校 長:「 そちらに向かいたい思いでいっぱいなのですが、先生もご存知のとおり今日は、県外出張に出ております。おそらく明日には学校に来られると思います。教頭先生にもそのことは伝えています。教頭先生は、今、学校に向かっているとのことですから、安心してください」
木村教諭:「 校長先生、こちらは今、すでに350人ほどの避難者が学校に来ています。車も50台ほど駐車しており、運動場は人・車でいっぱいの状態です。教頭先生が来られるということで少し安心しましたが、私一人ではとても対応できない状態です」
校 長:「 木村先生、とても大変なのはわかりますが、今、その場にいるのは木村先生なんだから、何とかがんばってください」
木村教諭:「 わかりました。どうにかしたいと思います」
電話が終わり、木村教諭は運動場で車の誘導を行うために移動していると、避難されている多くの人から悲痛な声が聞こえてきた。
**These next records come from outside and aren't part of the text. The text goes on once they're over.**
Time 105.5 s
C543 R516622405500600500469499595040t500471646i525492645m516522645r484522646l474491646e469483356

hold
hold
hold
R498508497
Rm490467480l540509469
避 難 者:「 先生、運動場はこのあと車と人で混雑し、とても危ない状態になると思います。また数時間後に雨が降るという予報が出ています。体育館は開けてくださらないのですか。」
木村教諭:「 わかりました。安全確認をしてからでないと、開放することはできませんので、しばらくお持ちください」
避 難 者:「 早くしてもらいたいのですが…」
この会話の後、教頭が緊迫した面持ちで午後11時25分に学校に到着した。避難者はどんどん増え、700人ほどになっていた。
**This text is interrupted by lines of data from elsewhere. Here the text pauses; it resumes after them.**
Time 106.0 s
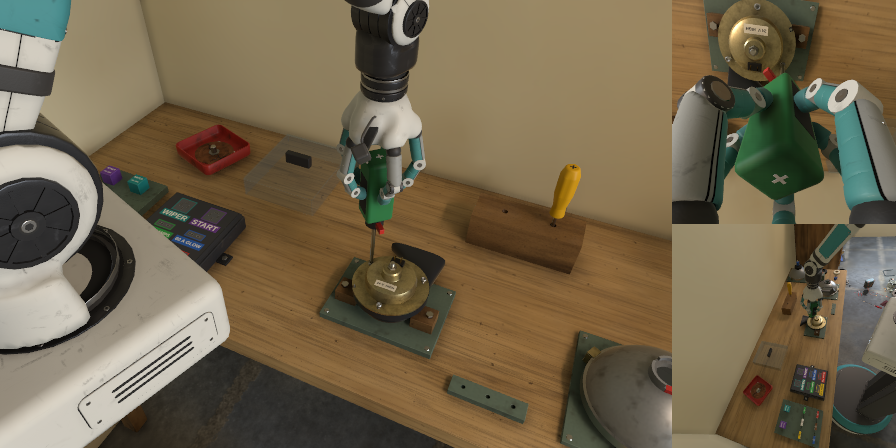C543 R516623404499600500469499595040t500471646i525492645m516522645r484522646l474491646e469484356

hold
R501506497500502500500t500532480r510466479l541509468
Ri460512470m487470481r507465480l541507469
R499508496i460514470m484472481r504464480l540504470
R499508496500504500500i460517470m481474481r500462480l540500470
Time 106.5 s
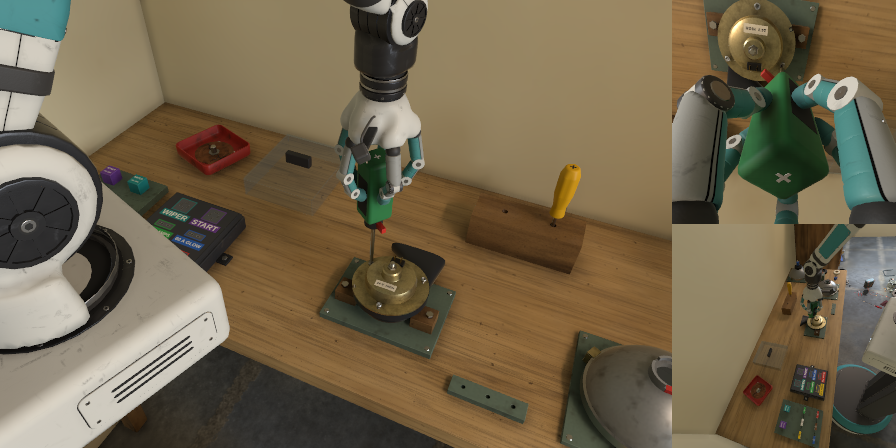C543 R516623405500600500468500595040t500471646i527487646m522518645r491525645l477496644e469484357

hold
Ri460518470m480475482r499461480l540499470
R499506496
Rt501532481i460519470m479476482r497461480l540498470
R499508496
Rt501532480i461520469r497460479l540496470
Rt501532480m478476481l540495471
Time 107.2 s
教 頭:「 予想よりも多くの人が避難されていますね。おそらく、まだ避難者は増えるでしょう。車で避難をされている方もおられ、運動場がとても混雑しています。人と車の整理をしないと、事故が起きる可能性も出てくるでしょう。他の職員は、学校に来ていますか」
木村教諭:「 いえ、私一人です」
教 頭:「 そうですか。では、運動場の誘導は、どなたかに頼むことにしましょう。木村先生、体育館や教室等の確認はできましたか」
木村教諭:「 職員室には入りましたが、中は悲惨な状態です。電気、ガス、水道のライフラインは使えない状態でした」
教 頭:「 そうですか。では、私は職員室にいます。様々なところから電話がかかってきたり、要望がきたりするでしょうから。また、職員の安否確認も行います。木村先生は、体育館の安全確認を行い、確認ができたら避難されている方を誘導してください」
木村教諭:「 はい、わかりました」
体育館の安全が確認できたのは、午後11時50分だった。その頃、山空小学校の職員である鈴木先生(女性・30歳)と小田先生(男性・初任者26歳)が体育館に到着した。2人は運動場や体育館で避難者の誘導を始めた。
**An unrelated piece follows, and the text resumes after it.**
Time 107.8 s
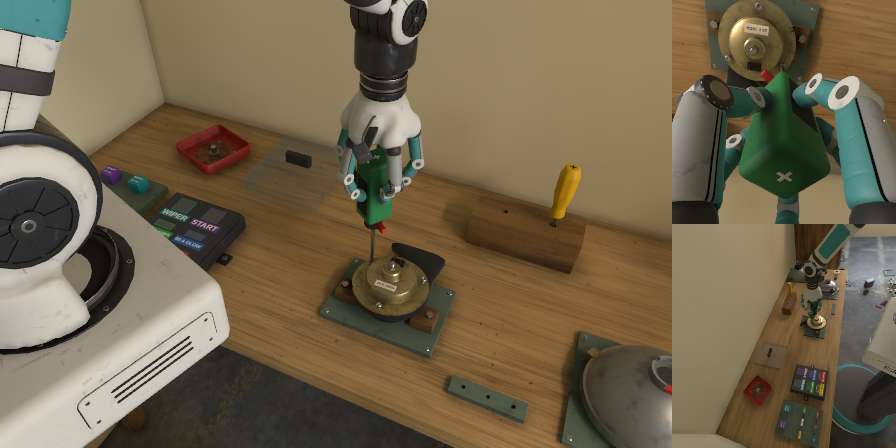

木村教諭:「 鈴木先生、小田先生。この状態だと避難者全員が体育館には入れそうにないですね」
小田教諭:「 校舎内の様子はどうでしたか」
木村教諭:「 まだ職員室の状態しか見ることができませんでした」
鈴木教諭:「 では私たちは2人で、校舎内の様子を確認します。安全が確認できたら教頭先生に報告し、避難者を誘導します」
木村教諭:「お願いします」
5月15日(日)午前0時50分。避難者の屋内への誘導がなんとか終わり、4人は職員室に集合した。
その時、教頭は次のことを話した。
教 頭:「 先生方もおわかりのようにこの地震による被害はとても大きく、長期にわたるものです。避難所となっている学校数が多く、山空小学校に森山市の職員をすぐに配置することができないそうで、その間は教職員で避難所運営をお願いしたいということでした」
話をしている間にも、電話がかかり、教頭がその度に応対した。
教 頭:「 今、森山市からの電話でした。このように市との連絡調整、また、支援物資提供の連絡等、さまざまな電話応対がこれからもっと多くなることが予想されます。今、校長先生はここにはおられません。校長先生が来られるまでは私がリーダーシップをとっていかなければなりません。この危機に対応するために、早急に運営委員会の立ち上げ等も行う必要があります。そこで教職員による避難所運営について、職員の役割分担等も含め、教務主任である木村先生に骨子案を作成してもらい、市の職員が配置されるまで、リードしていただきたいと思います。もちろん私も案の作成、避難所運営に協力します。
山空小の先生方の安否確認は全員できました。明日は、ほぼ全員の先生方が学校に来られる予定です。木村先生、この状況を乗り切るためには、先生の力が必要です」
この言葉を聞いた木村教諭は、「何かしなければ」と気持ちははやるのだが、正直「何から始めればいいのか」初めての避難所運営に向け、困惑してしまった。
問1.この後、木村教諭は避難所運営に向けどのような案を作成し、教職員に働きかけるとよいのでしょうか。
問2.災害に備えて、学校はどのようなことを事前に行う必要があるでしょうか。